Back to blogging

September 3, 2006 by the girl

On hiatus

August 2, 2006 by the girl

Big changes in my life and I’m needing to take some time away from blogging. My apologies for the sudden dearth of postings and I hope to return soon.

Returning

July 4, 2006 by the girl

I realized the other day that I have been neglecting my writing lately, both online and offline. I have gone through these dry spells before and they don’t concern me, but I also know that writing is integral to my well-being. If I don’t start again soon, I will be quite miserable.

I just returned from camping during the long weekend. It was my first time and I enjoyed every minute of it. I felt different, more myself. I think it changed me. It made me look at life differently. It made me closer to the people I love.

Returning was an interesting culture shock. I felt distracted and disoriented — my prevailing state as of late. These words are my first since returning, and hopefully there will be more.

Ready to move

June 22, 2006 by the girl

The closets are cleared, drawers emptied, bags filled and boxes packed. In the past two weeks, most of my time and energy have been devoted to the move, which happens this weekend. Some days I can’t get enough of cleaning and organizing, others I absolutely have no energy to do anything. Some days I am excited and optimistic, others nervous and uncertain whether I will be okay.

The big mental theme of this experience has not been “leave” but “out”. I don’t see myself as leaving, technically, but rather just stepping out of the city I have lived in for the past eleven years and into a new one. Because Victoria is so close, it’s hard to imagine not returning regularly to visit family and friends. In some ways, it doesn’t feel like moving at all. In other ways, it feels very similar to when I first moved to Canada.

Moving has thrown my life sideways for a little while. Having one foot here and another over there is quite a balancing act. What shall I take with me, and what shall I leave behind? Will I need this there? Then I make a mental picture of my apartment and decorate it in my head. I wonder if this lamp will go well there? I wonder if my heart will find a home there?

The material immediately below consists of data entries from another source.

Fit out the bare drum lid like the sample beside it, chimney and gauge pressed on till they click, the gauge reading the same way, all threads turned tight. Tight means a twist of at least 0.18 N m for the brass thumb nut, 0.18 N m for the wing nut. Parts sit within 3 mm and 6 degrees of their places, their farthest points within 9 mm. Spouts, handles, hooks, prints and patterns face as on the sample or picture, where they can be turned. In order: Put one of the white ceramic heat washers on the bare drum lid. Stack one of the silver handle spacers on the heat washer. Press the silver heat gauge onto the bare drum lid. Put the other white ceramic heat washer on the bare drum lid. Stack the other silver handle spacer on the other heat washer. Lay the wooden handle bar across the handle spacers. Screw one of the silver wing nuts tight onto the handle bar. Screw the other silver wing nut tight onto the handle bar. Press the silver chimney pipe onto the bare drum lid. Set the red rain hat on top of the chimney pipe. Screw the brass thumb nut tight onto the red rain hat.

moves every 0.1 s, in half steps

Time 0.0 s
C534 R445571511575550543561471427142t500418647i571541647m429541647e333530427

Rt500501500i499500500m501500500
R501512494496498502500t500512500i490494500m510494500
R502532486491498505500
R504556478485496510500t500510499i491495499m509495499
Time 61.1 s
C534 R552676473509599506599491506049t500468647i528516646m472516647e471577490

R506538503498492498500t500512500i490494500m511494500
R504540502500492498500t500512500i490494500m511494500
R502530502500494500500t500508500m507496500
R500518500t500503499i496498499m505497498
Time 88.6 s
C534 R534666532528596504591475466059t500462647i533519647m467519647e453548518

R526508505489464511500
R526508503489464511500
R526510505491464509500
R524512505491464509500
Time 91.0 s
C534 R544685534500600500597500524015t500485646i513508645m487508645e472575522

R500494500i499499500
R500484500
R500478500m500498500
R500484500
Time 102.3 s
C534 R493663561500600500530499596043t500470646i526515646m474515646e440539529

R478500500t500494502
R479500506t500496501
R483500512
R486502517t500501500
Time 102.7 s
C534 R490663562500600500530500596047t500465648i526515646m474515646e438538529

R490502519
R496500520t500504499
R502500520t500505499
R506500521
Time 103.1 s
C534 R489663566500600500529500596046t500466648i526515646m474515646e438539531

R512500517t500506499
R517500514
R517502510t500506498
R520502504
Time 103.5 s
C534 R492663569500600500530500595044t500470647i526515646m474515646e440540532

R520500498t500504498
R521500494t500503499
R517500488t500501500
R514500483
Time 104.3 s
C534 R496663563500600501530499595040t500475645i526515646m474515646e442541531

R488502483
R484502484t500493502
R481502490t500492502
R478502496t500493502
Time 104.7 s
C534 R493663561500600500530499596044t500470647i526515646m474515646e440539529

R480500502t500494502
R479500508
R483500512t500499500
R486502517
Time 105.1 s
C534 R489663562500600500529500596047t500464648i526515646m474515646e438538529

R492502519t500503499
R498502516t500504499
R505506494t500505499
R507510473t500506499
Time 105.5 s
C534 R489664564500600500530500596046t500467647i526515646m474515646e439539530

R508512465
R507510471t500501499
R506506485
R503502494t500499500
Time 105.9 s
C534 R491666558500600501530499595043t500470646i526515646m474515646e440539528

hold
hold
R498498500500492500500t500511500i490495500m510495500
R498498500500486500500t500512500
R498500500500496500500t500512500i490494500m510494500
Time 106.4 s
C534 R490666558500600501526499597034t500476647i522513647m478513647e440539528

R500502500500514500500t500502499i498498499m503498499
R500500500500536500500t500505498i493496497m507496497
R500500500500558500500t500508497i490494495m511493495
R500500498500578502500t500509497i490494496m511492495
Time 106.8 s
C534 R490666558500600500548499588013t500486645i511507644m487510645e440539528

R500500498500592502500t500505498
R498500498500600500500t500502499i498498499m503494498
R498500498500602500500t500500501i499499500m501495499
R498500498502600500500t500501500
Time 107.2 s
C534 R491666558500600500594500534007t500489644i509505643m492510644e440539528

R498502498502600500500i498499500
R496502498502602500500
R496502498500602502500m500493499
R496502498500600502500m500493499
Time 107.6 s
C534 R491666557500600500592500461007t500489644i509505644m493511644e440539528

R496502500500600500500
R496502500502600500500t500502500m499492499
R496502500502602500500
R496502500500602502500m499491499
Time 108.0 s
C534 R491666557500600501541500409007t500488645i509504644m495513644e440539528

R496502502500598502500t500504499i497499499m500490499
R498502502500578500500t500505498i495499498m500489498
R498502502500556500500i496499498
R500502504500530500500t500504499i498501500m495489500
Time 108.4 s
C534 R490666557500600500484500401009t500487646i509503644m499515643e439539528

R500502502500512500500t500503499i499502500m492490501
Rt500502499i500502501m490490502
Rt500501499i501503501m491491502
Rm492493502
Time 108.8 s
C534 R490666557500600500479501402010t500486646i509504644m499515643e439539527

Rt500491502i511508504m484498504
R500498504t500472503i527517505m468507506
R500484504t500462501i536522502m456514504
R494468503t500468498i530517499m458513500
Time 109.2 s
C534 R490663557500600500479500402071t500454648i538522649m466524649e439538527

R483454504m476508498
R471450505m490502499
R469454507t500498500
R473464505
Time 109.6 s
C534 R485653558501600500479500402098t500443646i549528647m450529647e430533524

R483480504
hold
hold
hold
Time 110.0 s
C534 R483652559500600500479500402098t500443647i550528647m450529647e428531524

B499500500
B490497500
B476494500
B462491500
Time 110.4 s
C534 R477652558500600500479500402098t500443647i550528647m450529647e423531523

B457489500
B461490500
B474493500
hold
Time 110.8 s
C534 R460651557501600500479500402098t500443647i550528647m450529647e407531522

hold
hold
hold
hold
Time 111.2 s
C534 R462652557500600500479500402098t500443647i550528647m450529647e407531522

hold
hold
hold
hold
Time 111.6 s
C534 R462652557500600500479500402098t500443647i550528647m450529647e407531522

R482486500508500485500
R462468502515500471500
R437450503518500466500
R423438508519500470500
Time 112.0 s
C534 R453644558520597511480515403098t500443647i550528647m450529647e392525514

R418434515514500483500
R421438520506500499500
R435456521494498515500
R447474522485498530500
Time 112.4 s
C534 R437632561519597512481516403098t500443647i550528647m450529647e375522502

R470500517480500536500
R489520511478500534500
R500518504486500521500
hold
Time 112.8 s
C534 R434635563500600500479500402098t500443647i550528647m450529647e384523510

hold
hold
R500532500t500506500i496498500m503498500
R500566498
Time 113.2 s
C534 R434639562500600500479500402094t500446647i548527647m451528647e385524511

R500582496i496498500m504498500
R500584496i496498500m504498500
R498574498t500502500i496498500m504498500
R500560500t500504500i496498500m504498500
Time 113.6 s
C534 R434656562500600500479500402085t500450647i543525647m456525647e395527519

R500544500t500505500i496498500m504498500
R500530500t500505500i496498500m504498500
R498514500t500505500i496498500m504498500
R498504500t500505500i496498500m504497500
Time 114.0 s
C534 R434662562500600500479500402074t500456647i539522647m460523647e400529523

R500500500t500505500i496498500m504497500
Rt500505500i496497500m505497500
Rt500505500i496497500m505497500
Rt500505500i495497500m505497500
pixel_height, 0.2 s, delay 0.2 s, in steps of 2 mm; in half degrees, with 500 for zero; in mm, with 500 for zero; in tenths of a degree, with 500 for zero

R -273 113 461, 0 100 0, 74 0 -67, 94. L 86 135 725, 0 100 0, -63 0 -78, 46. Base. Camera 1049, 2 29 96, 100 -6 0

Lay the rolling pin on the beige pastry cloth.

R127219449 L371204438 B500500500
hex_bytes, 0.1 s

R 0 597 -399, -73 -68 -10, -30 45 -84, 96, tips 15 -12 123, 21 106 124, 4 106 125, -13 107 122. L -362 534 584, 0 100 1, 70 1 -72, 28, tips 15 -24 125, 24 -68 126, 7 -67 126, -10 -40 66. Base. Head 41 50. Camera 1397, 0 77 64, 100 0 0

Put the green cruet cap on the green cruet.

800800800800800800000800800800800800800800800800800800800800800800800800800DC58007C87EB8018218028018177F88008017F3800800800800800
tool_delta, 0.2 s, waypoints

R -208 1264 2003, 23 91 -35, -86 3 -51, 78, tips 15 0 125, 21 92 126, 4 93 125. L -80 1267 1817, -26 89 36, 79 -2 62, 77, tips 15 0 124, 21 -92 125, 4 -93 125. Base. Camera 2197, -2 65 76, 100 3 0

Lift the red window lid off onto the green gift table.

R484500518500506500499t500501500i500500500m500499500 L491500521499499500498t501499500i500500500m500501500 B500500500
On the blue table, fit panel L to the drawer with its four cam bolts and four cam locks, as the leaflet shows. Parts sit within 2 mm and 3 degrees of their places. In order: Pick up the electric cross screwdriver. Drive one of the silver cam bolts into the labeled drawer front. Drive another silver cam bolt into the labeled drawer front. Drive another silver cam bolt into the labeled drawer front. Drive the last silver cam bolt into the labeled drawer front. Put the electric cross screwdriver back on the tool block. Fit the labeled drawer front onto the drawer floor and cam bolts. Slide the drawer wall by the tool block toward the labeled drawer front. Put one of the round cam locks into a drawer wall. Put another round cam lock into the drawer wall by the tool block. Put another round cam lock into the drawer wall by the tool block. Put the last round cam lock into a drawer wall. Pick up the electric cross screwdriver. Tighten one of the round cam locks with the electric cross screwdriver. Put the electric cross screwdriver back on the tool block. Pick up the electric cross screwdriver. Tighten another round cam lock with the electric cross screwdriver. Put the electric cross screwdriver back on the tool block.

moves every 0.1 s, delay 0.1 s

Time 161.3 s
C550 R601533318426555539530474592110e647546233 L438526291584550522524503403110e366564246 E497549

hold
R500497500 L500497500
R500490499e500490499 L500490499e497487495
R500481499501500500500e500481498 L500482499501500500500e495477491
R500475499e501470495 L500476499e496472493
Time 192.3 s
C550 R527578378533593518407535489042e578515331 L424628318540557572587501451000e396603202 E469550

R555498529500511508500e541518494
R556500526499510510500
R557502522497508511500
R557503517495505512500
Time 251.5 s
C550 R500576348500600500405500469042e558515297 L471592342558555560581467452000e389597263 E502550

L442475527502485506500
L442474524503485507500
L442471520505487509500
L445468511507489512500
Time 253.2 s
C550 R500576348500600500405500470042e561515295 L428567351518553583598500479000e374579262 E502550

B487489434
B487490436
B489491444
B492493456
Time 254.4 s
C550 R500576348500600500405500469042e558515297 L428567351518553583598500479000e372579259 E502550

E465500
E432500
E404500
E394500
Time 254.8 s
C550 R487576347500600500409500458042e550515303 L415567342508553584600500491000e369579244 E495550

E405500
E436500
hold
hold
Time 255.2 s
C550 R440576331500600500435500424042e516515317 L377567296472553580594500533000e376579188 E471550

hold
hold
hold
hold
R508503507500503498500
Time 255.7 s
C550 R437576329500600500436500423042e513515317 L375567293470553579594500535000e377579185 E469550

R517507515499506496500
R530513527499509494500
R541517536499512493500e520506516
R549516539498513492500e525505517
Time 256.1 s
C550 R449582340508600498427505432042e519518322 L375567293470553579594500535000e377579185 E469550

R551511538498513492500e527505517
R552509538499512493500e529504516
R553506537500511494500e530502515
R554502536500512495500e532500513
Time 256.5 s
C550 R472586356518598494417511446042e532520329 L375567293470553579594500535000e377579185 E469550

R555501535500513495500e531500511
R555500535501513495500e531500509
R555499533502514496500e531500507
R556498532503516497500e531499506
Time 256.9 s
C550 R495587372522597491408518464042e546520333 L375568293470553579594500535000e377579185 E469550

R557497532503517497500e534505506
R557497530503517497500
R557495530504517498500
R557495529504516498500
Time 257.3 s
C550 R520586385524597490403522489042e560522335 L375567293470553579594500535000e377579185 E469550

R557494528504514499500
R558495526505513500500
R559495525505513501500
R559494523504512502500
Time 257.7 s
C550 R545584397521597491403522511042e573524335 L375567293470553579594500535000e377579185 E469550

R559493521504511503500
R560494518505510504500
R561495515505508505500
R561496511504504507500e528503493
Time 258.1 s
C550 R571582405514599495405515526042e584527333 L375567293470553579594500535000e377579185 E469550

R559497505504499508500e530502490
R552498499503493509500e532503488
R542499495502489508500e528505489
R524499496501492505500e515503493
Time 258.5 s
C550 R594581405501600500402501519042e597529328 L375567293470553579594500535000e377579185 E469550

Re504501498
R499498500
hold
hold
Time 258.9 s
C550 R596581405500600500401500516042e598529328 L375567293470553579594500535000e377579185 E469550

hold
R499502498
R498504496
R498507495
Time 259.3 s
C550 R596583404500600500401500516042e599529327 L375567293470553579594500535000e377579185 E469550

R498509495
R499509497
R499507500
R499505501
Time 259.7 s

Despite the strangeness and uneasiness of being “not quite here, not quite there”, I have never been more ready. I had been feeling this distressing urge to have a new experience outside of Vancouver, and my call was answered. See you in a few days!

Weekend of firsts

June 20, 2006 by the girl

I had an extraordinarily successful weekend. It was a weekend of many firsts. I fell in love with Victoria and I’m looking forward to living there. I looked at five potential apartments and had no question in my mind which one I wanted. The family who owns the place is incredibly nice, friendly and helpful. I was overwhelmed by their kindness and hospitality. If there was one thing that stood out for me on this trip, it was that there are many kind people in the world, and when you find them, you become that much more hopeful about life.

It was all so exhilirating — a great city, my first job after graduation, my own place, a promising job and a warm community. I’m so glad to have found my place, and so grateful for the opportunity to call it home.